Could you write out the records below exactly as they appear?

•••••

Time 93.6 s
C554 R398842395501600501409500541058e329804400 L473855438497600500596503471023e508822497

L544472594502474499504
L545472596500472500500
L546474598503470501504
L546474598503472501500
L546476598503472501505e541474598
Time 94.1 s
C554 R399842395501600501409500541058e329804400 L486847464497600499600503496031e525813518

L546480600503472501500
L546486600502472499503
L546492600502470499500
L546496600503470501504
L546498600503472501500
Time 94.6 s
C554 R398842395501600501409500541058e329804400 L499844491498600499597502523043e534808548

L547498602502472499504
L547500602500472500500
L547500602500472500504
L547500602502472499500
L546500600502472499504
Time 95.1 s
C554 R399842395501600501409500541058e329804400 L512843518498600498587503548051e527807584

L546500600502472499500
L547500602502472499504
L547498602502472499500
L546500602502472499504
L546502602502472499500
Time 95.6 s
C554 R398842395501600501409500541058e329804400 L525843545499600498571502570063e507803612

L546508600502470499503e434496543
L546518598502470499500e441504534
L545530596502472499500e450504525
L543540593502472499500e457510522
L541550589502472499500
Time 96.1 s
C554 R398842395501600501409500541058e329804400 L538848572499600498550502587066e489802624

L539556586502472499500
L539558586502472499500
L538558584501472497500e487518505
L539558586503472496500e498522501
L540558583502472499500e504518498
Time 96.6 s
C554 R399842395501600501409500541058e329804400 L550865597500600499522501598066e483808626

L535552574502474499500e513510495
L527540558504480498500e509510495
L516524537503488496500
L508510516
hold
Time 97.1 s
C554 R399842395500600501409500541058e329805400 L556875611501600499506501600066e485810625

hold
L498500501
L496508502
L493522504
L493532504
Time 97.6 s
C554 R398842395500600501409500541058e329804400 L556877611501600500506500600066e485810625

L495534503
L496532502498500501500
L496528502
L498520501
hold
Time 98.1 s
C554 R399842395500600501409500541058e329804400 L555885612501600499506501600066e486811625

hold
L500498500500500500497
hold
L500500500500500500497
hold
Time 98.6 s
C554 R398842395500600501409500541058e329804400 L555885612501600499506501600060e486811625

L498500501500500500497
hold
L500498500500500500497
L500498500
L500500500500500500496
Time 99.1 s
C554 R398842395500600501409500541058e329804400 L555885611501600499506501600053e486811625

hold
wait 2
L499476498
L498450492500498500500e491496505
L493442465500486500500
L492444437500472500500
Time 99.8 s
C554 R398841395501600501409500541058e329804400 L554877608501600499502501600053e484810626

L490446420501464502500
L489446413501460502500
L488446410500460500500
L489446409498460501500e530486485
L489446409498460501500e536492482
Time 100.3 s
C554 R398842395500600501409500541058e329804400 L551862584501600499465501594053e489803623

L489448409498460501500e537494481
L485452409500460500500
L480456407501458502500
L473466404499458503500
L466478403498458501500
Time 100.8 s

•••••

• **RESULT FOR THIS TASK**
Time 93.6 s
C554 R398842395501600501409500541058e329804400 L473855438497600500596503471023e508822497

L544472594502474499504
L545472596500472500500
L546474598503470501504
L546474598503472501500
L546476598503472501505e541474598
Time 94.1 s
C554 R399842395501600501409500541058e329804400 L486847464497600499600503496031e525813518

L546480600503472501500
L546486600502472499503
L546492600502470499500
L546496600503470501504
L546498600503472501500
Time 94.6 s
C554 R398842395501600501409500541058e329804400 L499844491498600499597502523043e534808548

L547498602502472499504
L547500602500472500500
L547500602500472500504
L547500602502472499500
L546500600502472499504
Time 95.1 s
C554 R399842395501600501409500541058e329804400 L512843518498600498587503548051e527807584

L546500600502472499500
L547500602502472499504
L547498602502472499500
L546500602502472499504
L546502602502472499500
Time 95.6 s
C554 R398842395501600501409500541058e329804400 L525843545499600498571502570063e507803612

L546508600502470499503e434496543
L546518598502470499500e441504534
L545530596502472499500e450504525
L543540593502472499500e457510522
L541550589502472499500
Time 96.1 s
C554 R398842395501600501409500541058e329804400 L538848572499600498550502587066e489802624

L539556586502472499500
L539558586502472499500
L538558584501472497500e487518505
L539558586503472496500e498522501
L540558583502472499500e504518498
Time 96.6 s
C554 R399842395501600501409500541058e329804400 L550865597500600499522501598066e483808626

L535552574502474499500e513510495
L527540558504480498500e509510495
L516524537503488496500
L508510516
hold
Time 97.1 s
C554 R399842395500600501409500541058e329805400 L556875611501600499506501600066e485810625

hold
L498500501
L496508502
L493522504
L493532504
Time 97.6 s
C554 R398842395500600501409500541058e329804400 L556877611501600500506500600066e485810625

L495534503
L496532502498500501500
L496528502
L498520501
hold
Time 98.1 s
C554 R399842395500600501409500541058e329804400 L555885612501600499506501600066e486811625

hold
L500498500500500500497
hold
L500500500500500500497
hold
Time 98.6 s
C554 R398842395500600501409500541058e329804400 L555885612501600499506501600060e486811625

L498500501500500500497
hold
L500498500500500500497
L500498500
L500500500500500500496
Time 99.1 s
C554 R398842395500600501409500541058e329804400 L555885611501600499506501600053e486811625

hold
wait 2
L499476498
L498450492500498500500e491496505
L493442465500486500500
L492444437500472500500
Time 99.8 s
C554 R398841395501600501409500541058e329804400 L554877608501600499502501600053e484810626

L490446420501464502500
L489446413501460502500
L488446410500460500500
L489446409498460501500e530486485
L489446409498460501500e536492482
Time 100.3 s
C554 R398842395500600501409500541058e329804400 L551862584501600499465501594053e489803623

L489448409498460501500e537494481
L485452409500460500500
L480456407501458502500
L473466404499458503500
L466478403498458501500
Time 100.8 s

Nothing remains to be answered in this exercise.